Seal Whisker Geometry Could Inspire Stronger Underwater Structures

Turbine blades as silent as owl wings. Smartphone displays as vibrant as butterfly scales. Drones as maneuverable as bats.

Nature has solved most engineering problems at one point or another, and studying these solutions can improve technologies and provide us with new ones. The most famous of these is Velcro—wildly useful, worth over $1 billion, and inspired by sticky burdock seeds—but the ideas keep coming. Research published by Cleveland, Ohio, engineers this month explains how a seal’s whiskers could teach us how to build bridge struts and oil wells that last longer underwater.

“There’s a lot that we can learn if we just take a moment to look at nature,” said Aidan Reinhart, an author of the Cleveland University paper. Reinhart is a classically trained engineer, but as a student he attended a lecture about building jet engine blades textured like whale skin and decided to pursue biologically inspired design. Now Reinhart is figuring out how seals manage to detect predators and prey with their whiskers while neatly avoiding problems that plague our own underwater technology.

Seals have undulating whiskers that allow them to hunt even when blindfolded and ear-muffed.
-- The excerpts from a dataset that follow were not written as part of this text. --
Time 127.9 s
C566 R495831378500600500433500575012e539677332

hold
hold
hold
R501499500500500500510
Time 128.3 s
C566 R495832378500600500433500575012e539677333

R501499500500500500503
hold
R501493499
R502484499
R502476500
When water flows around an irregular structure, it forms a lazy zigzag wake that makes the structure rattle. These vibrations damage almost everything we put in the water, from the columns of wind turbines to the risers on oil rigs, and they cost us a fortune—British Petroleum estimates that countering the damage eats up 10% of their multi-billion dollar budget for deep-sea projects.

A seal’s underwater acrobatics should cause its whiskers to vibrate so intensely that outside disturbances would be undetectable, but they don’t. If we understood why, we might be able to build underwater structures that work better and last longer.
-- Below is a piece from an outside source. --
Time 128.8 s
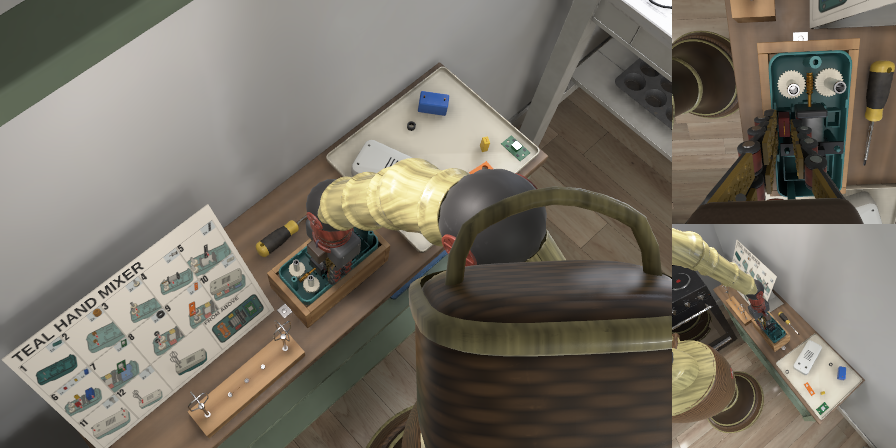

A seal whisker is shaped like a ripe bean-pod—a slightly flattened cylinder with smooth, regular bulges up and down the length. If you sliced it in two at the center of a bulge, the cross-section would be an ellipse; if you sliced it at a narrow place the cross-section would be a circle. The current theory is that these undulations each make their own small wake, instead of the single, powerful wake left by smooth whisker. Not only are the smaller wakes weaker, but they go in all different directions, so they can’t align to move the whisker. Sea lions, which have smooth-whiskers, can’t navigate with their whiskers alone, but seals with undulating whiskers can hunt even when blindfolded and ear-muffed by researchers.

By holding its whiskers perfectly steady, the seal can detect tiny swirls of turbulence that would otherwise be invisible. As a fish swims, a defined current unfolds in its wake, undulating through the water like a cracked whip. To a seal, this trail is as easy to follow as the track a snake leaves in the dust. “It’s like a signature,” said MIT’s Michael Triantafyllou. “They can tell what it is at a distance.”

Triantafyllou is one of the pioneers of biologically-inspired marine engineering, and Reinhart cites his work both in his recent paper and in conversation. Research by Triantafyllou, Reinhart, and many others supports the idea that the undulations in seal whiskers are the key to their remarkable stability, but that wasn’t enough information to start building multi-million dollar bridges and drilling platforms. Reinhart’s recent paper focuses on finding the exact parameters of the whisker so they can be applied to human technologies—the kind of fiddly measurement work that is vital, but not usually very exciting.

But Reinhart found something thrilling in his measurements. The proportions of the whisker, produced by millions of years of natural selection, were precisely what several different groups of engineers had calculated to be ideal for reducing vibration. Evolution and human problem solving had collided at the same solution.

“There’s this small aspect of this really complex geometry that’s found in nature, and it just so happens to match—it’s dumfounding,” Reinhart said. “There’s some really amazing things happening in nature, and we don’t even really know most of the time.”

“The ideas never stop coming,” Triantafyllou said. “The question is not whether there are such applications, it’s whether we have the knowledge and understanding to do something about it.”